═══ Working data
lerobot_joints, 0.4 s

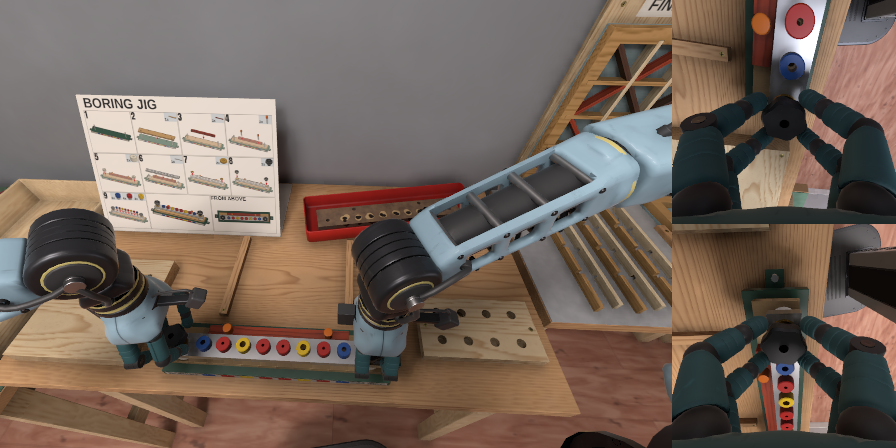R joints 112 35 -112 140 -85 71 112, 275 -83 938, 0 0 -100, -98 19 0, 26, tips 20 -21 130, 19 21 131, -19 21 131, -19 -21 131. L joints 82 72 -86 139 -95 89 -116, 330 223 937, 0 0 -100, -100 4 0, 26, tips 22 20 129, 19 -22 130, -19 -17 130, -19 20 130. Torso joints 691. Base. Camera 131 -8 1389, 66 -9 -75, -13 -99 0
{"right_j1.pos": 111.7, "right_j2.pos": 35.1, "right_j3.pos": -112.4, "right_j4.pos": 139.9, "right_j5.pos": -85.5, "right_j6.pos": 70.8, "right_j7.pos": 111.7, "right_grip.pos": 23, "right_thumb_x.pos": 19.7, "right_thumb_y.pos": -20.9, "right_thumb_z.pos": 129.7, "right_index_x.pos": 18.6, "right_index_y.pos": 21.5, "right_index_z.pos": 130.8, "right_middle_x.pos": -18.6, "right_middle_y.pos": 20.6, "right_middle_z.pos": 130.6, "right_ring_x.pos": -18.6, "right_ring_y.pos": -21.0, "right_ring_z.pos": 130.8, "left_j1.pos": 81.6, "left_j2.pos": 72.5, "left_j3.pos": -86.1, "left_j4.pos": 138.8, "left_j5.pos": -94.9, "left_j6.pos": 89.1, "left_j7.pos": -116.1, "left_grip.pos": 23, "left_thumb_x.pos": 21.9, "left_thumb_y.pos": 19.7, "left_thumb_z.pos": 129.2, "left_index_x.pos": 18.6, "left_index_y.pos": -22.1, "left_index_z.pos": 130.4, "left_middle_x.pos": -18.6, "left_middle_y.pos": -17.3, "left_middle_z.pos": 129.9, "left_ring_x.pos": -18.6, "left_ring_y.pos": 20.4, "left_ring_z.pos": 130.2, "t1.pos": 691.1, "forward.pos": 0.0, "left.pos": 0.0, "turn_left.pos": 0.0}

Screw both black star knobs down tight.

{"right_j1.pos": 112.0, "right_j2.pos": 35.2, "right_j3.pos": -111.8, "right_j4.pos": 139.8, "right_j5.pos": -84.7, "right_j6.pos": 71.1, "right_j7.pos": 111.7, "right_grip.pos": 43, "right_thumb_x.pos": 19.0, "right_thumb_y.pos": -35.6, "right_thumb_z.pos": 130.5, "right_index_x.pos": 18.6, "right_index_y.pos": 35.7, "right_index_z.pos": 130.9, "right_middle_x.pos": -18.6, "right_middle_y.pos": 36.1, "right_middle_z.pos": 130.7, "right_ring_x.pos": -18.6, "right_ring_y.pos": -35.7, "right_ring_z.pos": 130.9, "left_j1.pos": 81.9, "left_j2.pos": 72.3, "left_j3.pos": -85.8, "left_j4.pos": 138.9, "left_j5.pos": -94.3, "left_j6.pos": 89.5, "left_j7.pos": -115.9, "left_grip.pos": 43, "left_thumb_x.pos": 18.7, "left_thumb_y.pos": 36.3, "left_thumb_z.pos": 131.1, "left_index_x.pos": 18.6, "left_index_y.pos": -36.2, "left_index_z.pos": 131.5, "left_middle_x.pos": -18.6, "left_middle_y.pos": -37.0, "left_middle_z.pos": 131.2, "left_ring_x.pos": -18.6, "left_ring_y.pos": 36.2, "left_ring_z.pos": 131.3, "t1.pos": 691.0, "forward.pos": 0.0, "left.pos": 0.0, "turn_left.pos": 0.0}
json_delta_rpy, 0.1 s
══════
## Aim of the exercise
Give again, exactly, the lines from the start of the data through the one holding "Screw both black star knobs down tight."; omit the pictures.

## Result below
lerobot_joints, 0.4 s

R joints 112 35 -112 140 -85 71 112, 275 -83 938, 0 0 -100, -98 19 0, 26, tips 20 -21 130, 19 21 131, -19 21 131, -19 -21 131. L joints 82 72 -86 139 -95 89 -116, 330 223 937, 0 0 -100, -100 4 0, 26, tips 22 20 129, 19 -22 130, -19 -17 130, -19 20 130. Torso joints 691. Base. Camera 131 -8 1389, 66 -9 -75, -13 -99 0
{"right_j1.pos": 111.7, "right_j2.pos": 35.1, "right_j3.pos": -112.4, "right_j4.pos": 139.9, "right_j5.pos": -85.5, "right_j6.pos": 70.8, "right_j7.pos": 111.7, "right_grip.pos": 23, "right_thumb_x.pos": 19.7, "right_thumb_y.pos": -20.9, "right_thumb_z.pos": 129.7, "right_index_x.pos": 18.6, "right_index_y.pos": 21.5, "right_index_z.pos": 130.8, "right_middle_x.pos": -18.6, "right_middle_y.pos": 20.6, "right_middle_z.pos": 130.6, "right_ring_x.pos": -18.6, "right_ring_y.pos": -21.0, "right_ring_z.pos": 130.8, "left_j1.pos": 81.6, "left_j2.pos": 72.5, "left_j3.pos": -86.1, "left_j4.pos": 138.8, "left_j5.pos": -94.9, "left_j6.pos": 89.1, "left_j7.pos": -116.1, "left_grip.pos": 23, "left_thumb_x.pos": 21.9, "left_thumb_y.pos": 19.7, "left_thumb_z.pos": 129.2, "left_index_x.pos": 18.6, "left_index_y.pos": -22.1, "left_index_z.pos": 130.4, "left_middle_x.pos": -18.6, "left_middle_y.pos": -17.3, "left_middle_z.pos": 129.9, "left_ring_x.pos": -18.6, "left_ring_y.pos": 20.4, "left_ring_z.pos": 130.2, "t1.pos": 691.1, "forward.pos": 0.0, "left.pos": 0.0, "turn_left.pos": 0.0}

Screw both black star knobs down tight.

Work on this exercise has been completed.